Assassinat Hariri: deux membres du Hezbollah condamnés à la prison à perpétuité  

Le Tribunal spécial des Nations unies pour le Liban (TSL) en août 2020 à Leidschendam, aux Pays-BasLe Tribunal spécial des Nations unies pour le Liban (TSL) en août 2020 à Leidschendam, aux Pays-Bas afp.com - KENZO TRIBOUILLARD

Le Tribunal spécial des Nations unies pour le Liban (TSL) a condamné par contumace jeudi à la prison à perpétuité deux membres du Hezbollah pour la mort dans un attentat en 2005 de 22 personnes dont l’ancien Premier ministre libanais Rafic Hariri.

« La chambre d’appel décide à l’unanimité de condamner M. (Habib) Merhi et M. (Hussein) Oneissi à la réclusion à perpétuité, la peine la plus lourde prévue par le statut et le règlement » du tribunal, a déclaré la présidente du TSL, Ivana Hrdlickova.

Le tribunal avait jugé coupables en appel le 10 mars Hussein Oneissi et Hassan Habib Merhi, annulant leur acquittement. Ils ont notamment été reconnus coupables en appel de complot en vue de commettre un acte de terrorisme et de complicité d’homicide intentionnel.

Les deux hommes avaient « pleinement conscience que le projet d’attentat en plein coeur de Beyrouth tuerait Rafic Hariri » et d’autres personnes, a soulevé la juge Ivana Hrdlickova.

Ils ont agi avec préméditation et se sont rendus coupables de crimes d’une « gravité extrême » et « particulièrement odieux » qui ont « plongé le peuple libanais dans un état de terreur », a-t-elle ajouté.

Il est peu probable que les deux hommes soient véritablement incarcérés car le mouvement chiite Hezbollah a refusé de remettre tout suspect et de reconnaître la cour qui a jugé tous les suspects par contumace dont Salim Ayyash, déjà condamné à la perpétuité en 2020.

– Camionnette remplie d’explosifs –

Rafic Hariri, qui fut le Premier ministre libanais jusqu’à sa démission en octobre 2004, a été tué en février 2005, lorsqu’un kamikaze a fait sauter une camionnette remplie d’explosifs au passage de son convoi blindé à Beyrouth, tuant 21 autres personnes et faisant 226 blessés.

L’attaque a déclenché des manifestations qui ont chassé la Syrie du Liban après un déploiement militaire de 29 ans.

Après le départ de l’armée syrienne, le courant hostile à Damas, emmené par Saad Hariri, fils de Rafic Hariri, avait raflé les législatives de 2005 et de 2009.

Il pourrait bien s’agir du tomber de rideau pour le TSL, qui siège près de La Haye, aux Pays-Bas. Menacé de disparition faute de financement, le tribunal devrait fermer ses portes à l’issue de ce procès.

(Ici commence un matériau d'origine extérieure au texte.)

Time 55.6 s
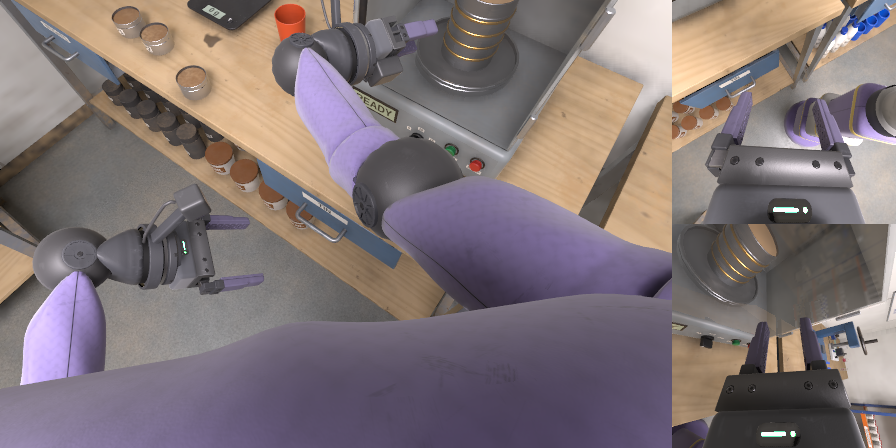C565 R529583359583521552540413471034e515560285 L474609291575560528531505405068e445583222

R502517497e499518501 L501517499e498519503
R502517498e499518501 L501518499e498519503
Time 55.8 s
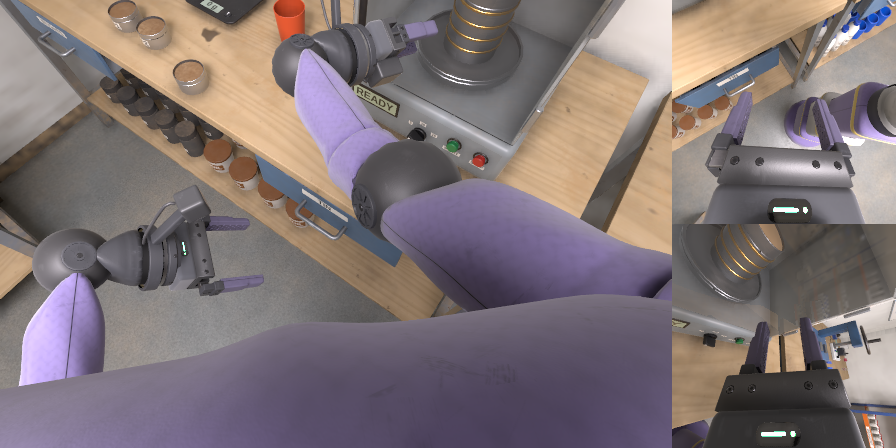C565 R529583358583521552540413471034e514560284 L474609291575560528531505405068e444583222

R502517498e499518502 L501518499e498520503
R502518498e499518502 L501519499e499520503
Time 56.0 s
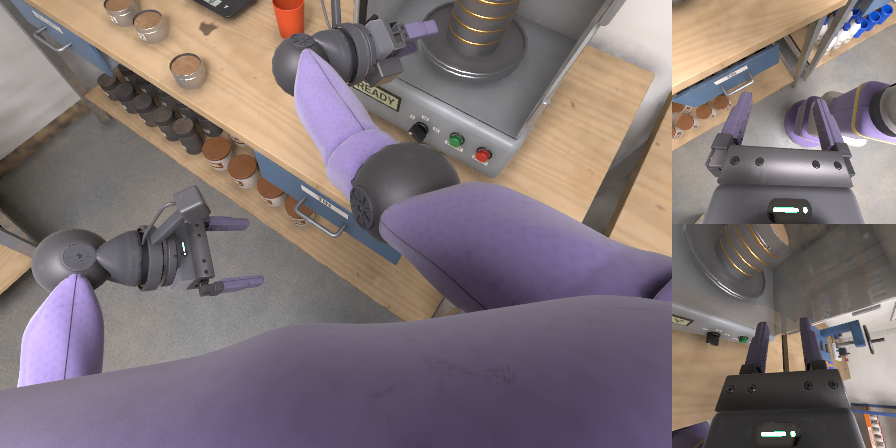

Depuis son ouverture en 2009 après une résolution du Conseil de sécurité de l’ONU, le coût du TSL, chargé de juger les personnes accusées de l’attentat, est estimé entre 600 millions et un milliard de dollars.

A l’issue du procès en première instance, le tribunal avait condamné Salim Ayyash en 2020 mais avait estimé qu’il n’y avait pas assez de preuves pour condamner les autres accusés, Assad Sabra, Hussein Oneissi et Hassan Habib Merhi. L’accusation avait fait appel des acquittements des deux derniers.

Le dossier montre un nombre important d’échanges avec différents téléphones portables utilisés par les condamnés dans les heures qui ont suivi l’assassinat de M. Hariri.

Les trois condamnés sont toujours en fuite, le chef du Hezbollah, Hassan Nasrallah, ayant refusé de les remettre au tribunal, lequel a averti qu’il fermerait sous peu en raison d’un manque de fonds.

Un autre procès contre Salim Ayyash pour une série d’attaques contre plusieurs hommes politiques a été annulé, faute de liquidités.